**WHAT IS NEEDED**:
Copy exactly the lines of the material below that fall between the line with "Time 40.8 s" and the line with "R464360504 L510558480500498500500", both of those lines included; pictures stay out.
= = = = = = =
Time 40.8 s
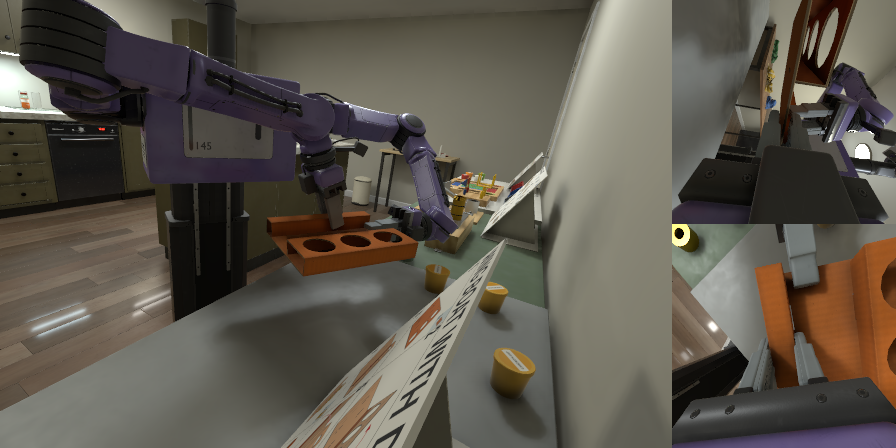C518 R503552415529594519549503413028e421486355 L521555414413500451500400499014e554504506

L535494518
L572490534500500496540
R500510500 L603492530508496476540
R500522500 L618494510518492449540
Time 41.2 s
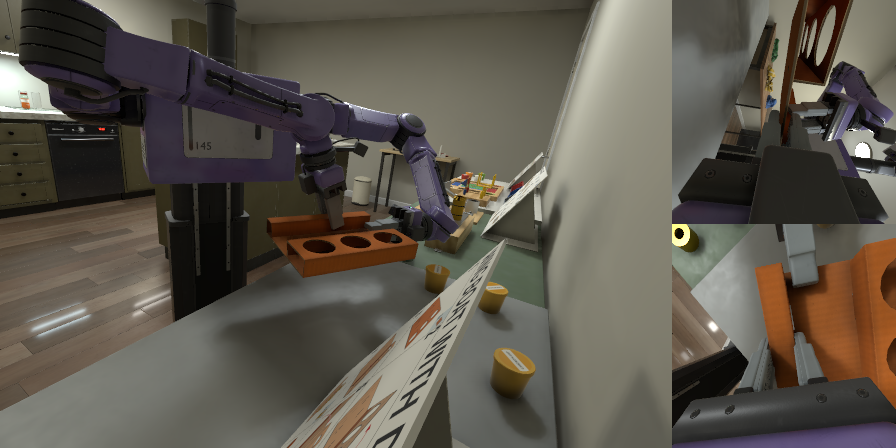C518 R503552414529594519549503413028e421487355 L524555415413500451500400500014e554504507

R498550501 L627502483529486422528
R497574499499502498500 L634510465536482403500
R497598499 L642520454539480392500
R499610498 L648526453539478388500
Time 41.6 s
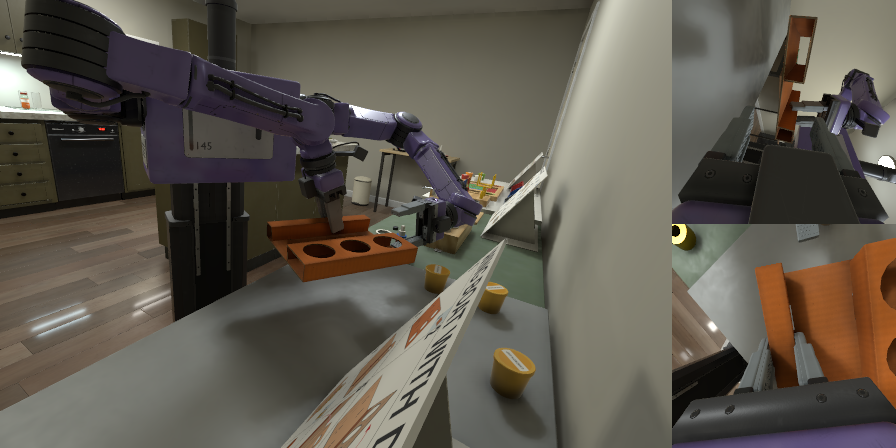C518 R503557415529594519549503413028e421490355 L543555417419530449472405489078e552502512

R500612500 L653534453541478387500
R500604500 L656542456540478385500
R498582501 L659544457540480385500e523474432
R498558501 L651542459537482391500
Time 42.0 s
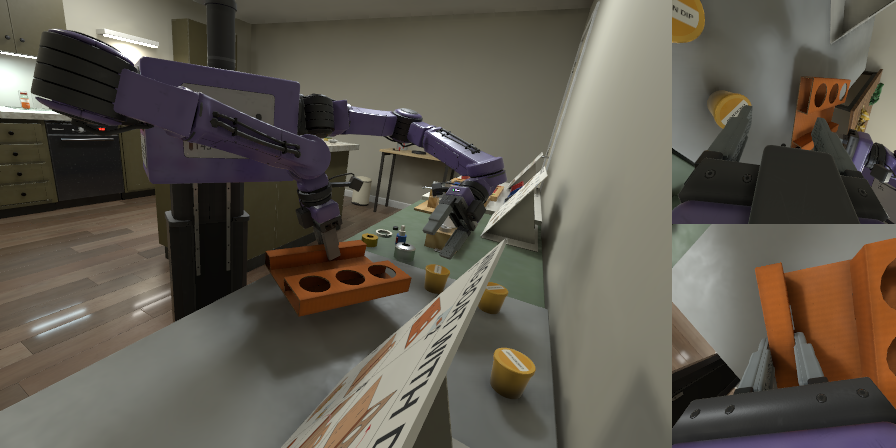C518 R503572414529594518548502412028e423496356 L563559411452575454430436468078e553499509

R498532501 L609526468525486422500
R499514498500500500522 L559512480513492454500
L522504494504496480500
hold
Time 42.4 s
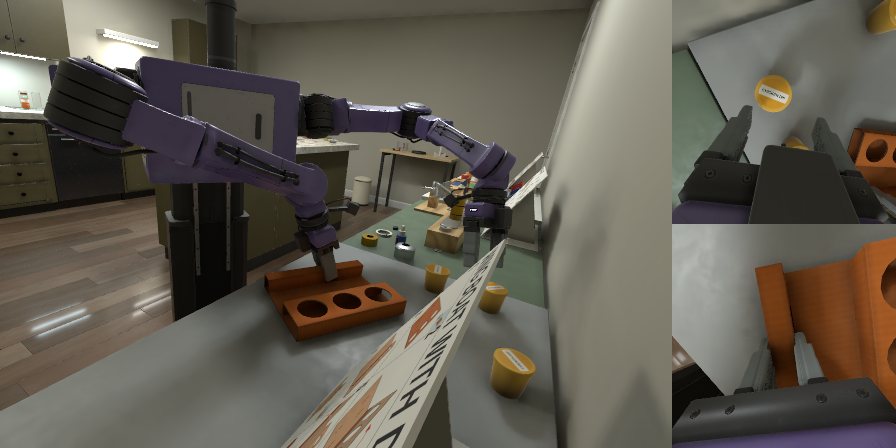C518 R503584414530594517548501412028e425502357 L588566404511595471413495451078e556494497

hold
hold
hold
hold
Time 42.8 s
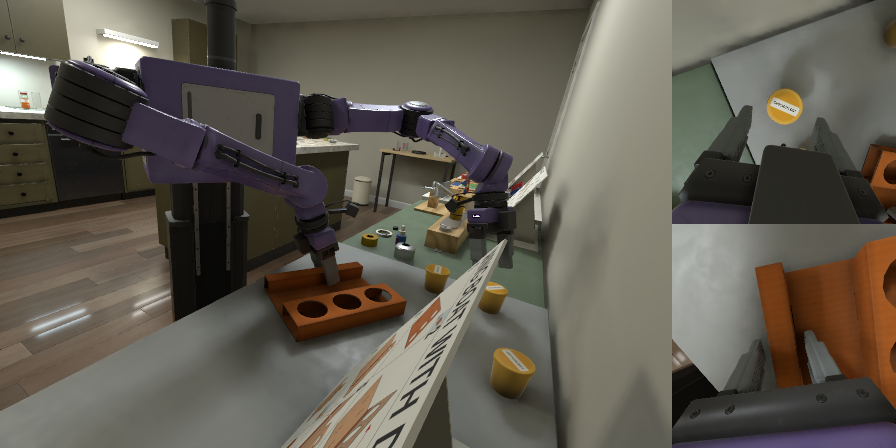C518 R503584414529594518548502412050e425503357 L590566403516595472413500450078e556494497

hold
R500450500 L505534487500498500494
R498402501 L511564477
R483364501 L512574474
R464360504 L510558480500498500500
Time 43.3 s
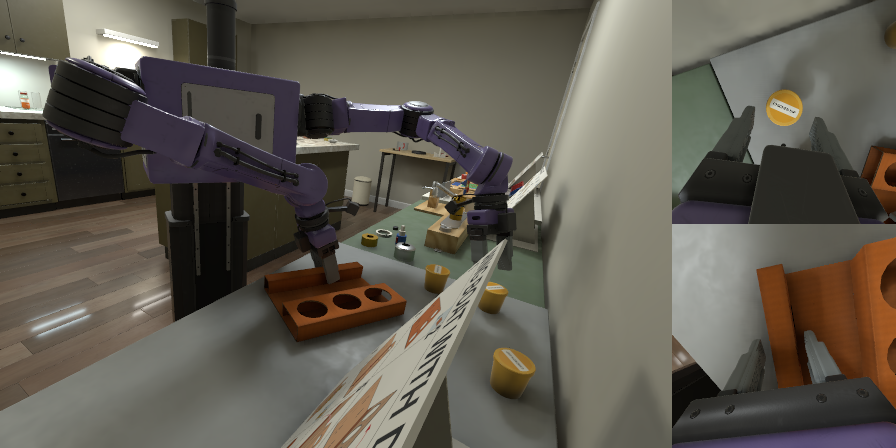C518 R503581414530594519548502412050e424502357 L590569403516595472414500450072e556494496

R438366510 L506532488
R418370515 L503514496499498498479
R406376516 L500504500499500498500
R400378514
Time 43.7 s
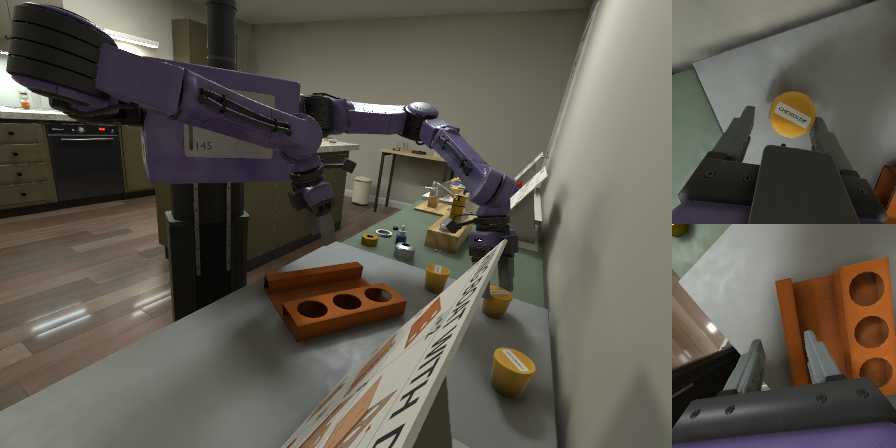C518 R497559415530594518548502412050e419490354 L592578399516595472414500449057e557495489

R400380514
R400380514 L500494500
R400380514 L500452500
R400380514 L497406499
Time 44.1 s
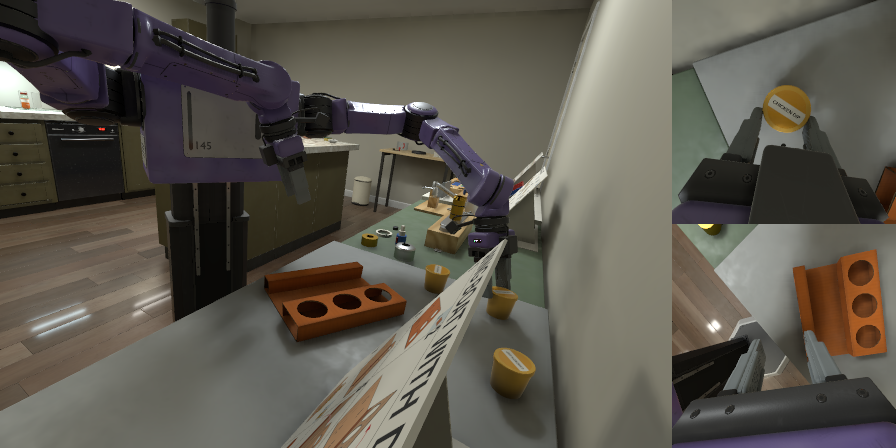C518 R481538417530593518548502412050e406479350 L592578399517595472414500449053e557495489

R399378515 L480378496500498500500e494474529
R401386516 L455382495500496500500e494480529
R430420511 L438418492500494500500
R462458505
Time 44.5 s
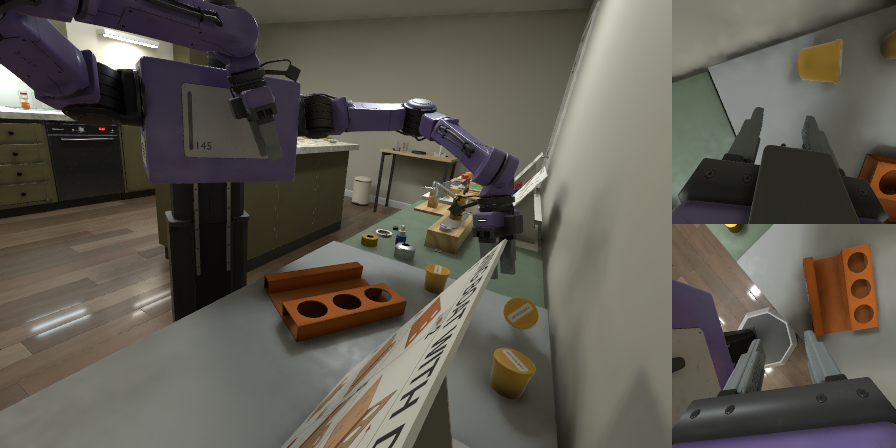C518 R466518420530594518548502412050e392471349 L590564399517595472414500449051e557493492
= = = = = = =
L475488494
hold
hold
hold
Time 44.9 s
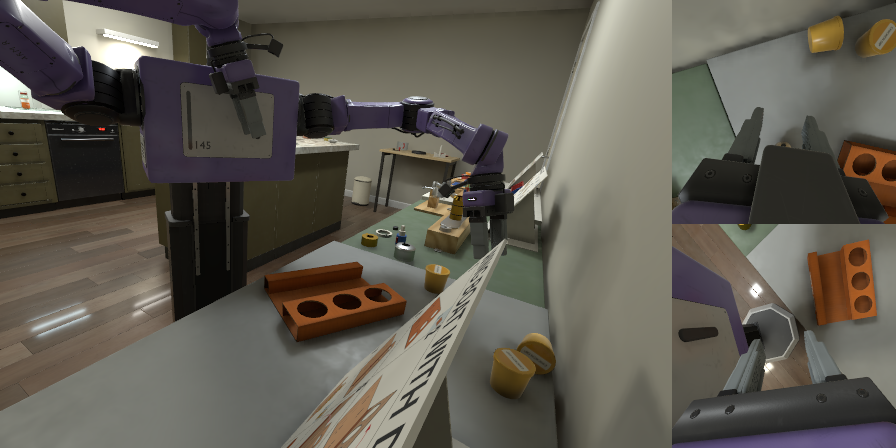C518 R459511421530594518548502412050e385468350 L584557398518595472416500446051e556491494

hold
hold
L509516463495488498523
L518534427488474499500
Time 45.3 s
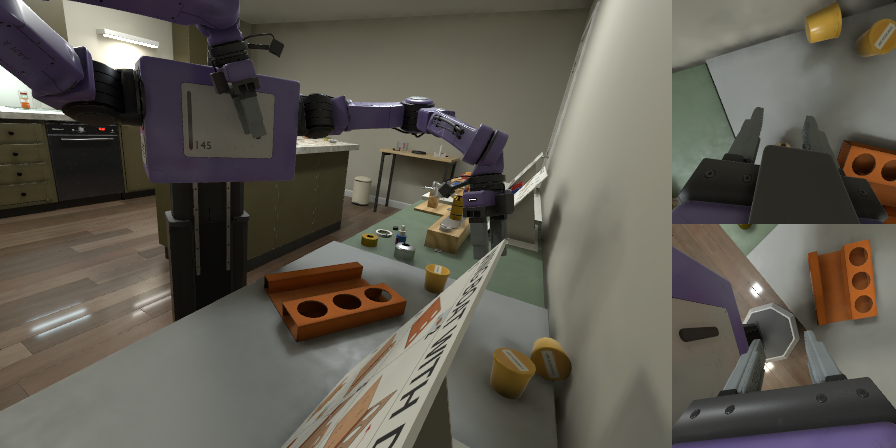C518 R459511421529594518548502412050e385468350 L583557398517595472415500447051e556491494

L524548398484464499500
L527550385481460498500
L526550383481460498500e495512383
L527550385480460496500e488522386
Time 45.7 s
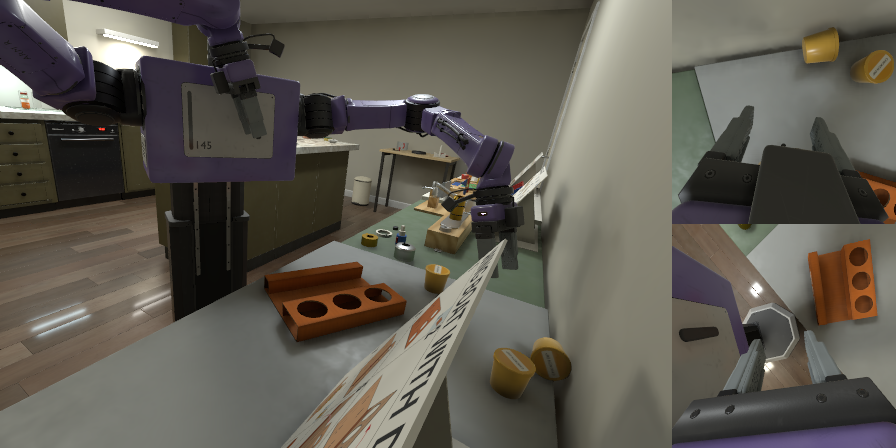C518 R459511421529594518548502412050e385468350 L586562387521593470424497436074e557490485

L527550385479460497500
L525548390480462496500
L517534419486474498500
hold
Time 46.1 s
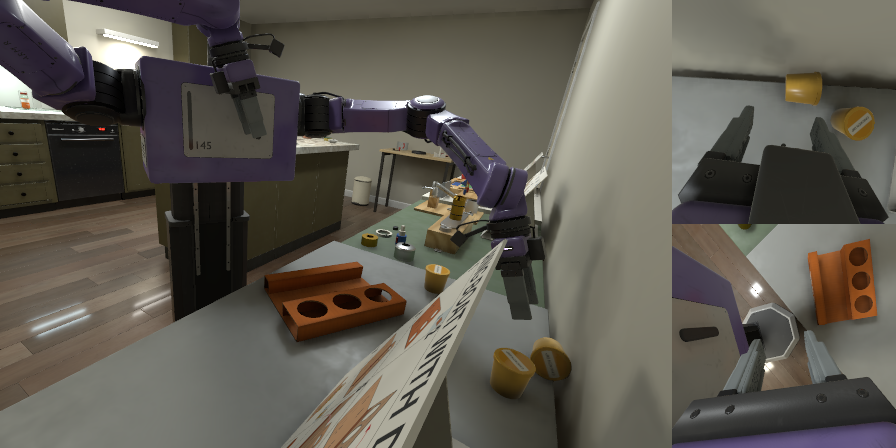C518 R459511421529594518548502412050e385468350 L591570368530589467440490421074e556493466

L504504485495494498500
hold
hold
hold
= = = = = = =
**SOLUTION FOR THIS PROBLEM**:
Time 40.8 s
C518 R503552415529594519549503413028e421486355 L521555414413500451500400499014e554504506

L535494518
L572490534500500496540
R500510500 L603492530508496476540
R500522500 L618494510518492449540
Time 41.2 s
C518 R503552414529594519549503413028e421487355 L524555415413500451500400500014e554504507

R498550501 L627502483529486422528
R497574499499502498500 L634510465536482403500
R497598499 L642520454539480392500
R499610498 L648526453539478388500
Time 41.6 s
C518 R503557415529594519549503413028e421490355 L543555417419530449472405489078e552502512

R500612500 L653534453541478387500
R500604500 L656542456540478385500
R498582501 L659544457540480385500e523474432
R498558501 L651542459537482391500
Time 42.0 s
C518 R503572414529594518548502412028e423496356 L563559411452575454430436468078e553499509

R498532501 L609526468525486422500
R499514498500500500522 L559512480513492454500
L522504494504496480500
hold
Time 42.4 s
C518 R503584414530594517548501412028e425502357 L588566404511595471413495451078e556494497

hold
hold
hold
hold
Time 42.8 s
C518 R503584414529594518548502412050e425503357 L590566403516595472413500450078e556494497

hold
R500450500 L505534487500498500494
R498402501 L511564477
R483364501 L512574474
R464360504 L510558480500498500500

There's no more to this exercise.